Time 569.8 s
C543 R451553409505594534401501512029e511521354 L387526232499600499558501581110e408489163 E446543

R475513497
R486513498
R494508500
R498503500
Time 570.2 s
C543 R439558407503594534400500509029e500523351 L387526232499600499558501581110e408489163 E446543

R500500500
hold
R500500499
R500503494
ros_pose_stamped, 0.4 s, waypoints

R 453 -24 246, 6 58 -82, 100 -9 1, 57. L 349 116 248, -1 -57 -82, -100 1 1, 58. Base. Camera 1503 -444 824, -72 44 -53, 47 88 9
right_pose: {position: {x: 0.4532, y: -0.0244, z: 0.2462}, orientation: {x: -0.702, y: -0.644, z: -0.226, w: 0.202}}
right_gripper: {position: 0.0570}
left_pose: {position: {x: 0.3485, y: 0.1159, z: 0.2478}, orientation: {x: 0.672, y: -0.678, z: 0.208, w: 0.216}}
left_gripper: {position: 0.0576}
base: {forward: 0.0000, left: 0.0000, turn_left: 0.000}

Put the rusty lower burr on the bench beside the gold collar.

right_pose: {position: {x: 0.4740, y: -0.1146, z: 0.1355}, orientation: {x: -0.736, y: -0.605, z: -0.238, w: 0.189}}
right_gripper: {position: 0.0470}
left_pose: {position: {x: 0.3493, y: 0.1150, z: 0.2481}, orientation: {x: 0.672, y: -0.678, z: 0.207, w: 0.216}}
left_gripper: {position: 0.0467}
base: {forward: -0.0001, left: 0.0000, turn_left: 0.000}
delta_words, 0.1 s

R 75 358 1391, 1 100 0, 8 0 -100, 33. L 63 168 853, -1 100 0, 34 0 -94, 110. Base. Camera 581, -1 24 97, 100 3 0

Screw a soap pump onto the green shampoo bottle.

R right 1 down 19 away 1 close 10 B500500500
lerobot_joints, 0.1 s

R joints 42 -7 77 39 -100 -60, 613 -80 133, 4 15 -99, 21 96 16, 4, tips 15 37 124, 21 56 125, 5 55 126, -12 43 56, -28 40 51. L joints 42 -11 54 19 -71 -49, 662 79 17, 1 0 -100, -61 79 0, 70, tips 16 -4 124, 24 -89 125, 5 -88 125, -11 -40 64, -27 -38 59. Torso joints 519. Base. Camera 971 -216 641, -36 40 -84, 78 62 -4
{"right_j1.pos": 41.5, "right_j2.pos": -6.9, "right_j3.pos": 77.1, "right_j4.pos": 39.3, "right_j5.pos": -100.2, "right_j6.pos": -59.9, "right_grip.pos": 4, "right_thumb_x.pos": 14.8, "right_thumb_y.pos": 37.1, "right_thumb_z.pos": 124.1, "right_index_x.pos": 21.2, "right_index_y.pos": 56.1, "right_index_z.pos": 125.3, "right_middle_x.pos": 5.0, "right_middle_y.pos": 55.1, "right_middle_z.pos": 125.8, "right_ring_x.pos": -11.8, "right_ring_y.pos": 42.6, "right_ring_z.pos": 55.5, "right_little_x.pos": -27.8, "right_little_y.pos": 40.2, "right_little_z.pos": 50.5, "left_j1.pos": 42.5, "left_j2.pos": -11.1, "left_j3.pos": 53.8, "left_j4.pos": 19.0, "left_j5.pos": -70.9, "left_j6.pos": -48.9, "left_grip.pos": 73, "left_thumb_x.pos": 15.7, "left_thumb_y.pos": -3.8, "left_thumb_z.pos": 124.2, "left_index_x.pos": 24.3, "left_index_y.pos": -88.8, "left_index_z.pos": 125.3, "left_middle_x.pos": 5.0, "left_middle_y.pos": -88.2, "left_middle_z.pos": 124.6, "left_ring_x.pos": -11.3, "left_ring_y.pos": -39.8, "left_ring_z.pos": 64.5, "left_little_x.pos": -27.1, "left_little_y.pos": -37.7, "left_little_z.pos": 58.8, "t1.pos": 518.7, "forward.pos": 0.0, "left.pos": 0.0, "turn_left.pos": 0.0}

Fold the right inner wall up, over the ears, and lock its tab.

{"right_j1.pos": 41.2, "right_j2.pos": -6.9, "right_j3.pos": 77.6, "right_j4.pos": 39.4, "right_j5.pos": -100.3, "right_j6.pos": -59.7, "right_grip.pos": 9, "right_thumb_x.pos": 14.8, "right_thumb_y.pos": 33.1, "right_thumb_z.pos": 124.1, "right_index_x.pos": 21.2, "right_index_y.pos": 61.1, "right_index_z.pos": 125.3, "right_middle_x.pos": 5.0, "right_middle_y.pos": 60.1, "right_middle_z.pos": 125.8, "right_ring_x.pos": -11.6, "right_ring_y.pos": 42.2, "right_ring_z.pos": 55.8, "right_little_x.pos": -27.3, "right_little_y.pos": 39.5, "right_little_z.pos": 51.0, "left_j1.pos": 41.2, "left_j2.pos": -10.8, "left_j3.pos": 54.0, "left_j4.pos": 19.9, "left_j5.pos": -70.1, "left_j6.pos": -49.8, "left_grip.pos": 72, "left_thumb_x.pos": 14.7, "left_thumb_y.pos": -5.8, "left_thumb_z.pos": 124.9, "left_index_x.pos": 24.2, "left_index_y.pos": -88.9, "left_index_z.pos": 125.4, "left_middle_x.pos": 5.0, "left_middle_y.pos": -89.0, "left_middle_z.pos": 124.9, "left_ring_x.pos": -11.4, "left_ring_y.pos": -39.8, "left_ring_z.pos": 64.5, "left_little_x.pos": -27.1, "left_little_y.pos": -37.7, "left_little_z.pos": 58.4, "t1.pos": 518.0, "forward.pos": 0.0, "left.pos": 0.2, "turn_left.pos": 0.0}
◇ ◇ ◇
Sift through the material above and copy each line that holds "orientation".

right_pose: {position: {x: 0.4532, y: -0.0244, z: 0.2462}, orientation: {x: -0.702, y: -0.644, z: -0.226, w: 0.202}}
left_pose: {position: {x: 0.3485, y: 0.1159, z: 0.2478}, orientation: {x: 0.672, y: -0.678, z: 0.208, w: 0.216}}
right_pose: {position: {x: 0.4740, y: -0.1146, z: 0.1355}, orientation: {x: -0.736, y: -0.605, z: -0.238, w: 0.189}}
left_pose: {position: {x: 0.3493, y: 0.1150, z: 0.2481}, orientation: {x: 0.672, y: -0.678, z: 0.207, w: 0.216}}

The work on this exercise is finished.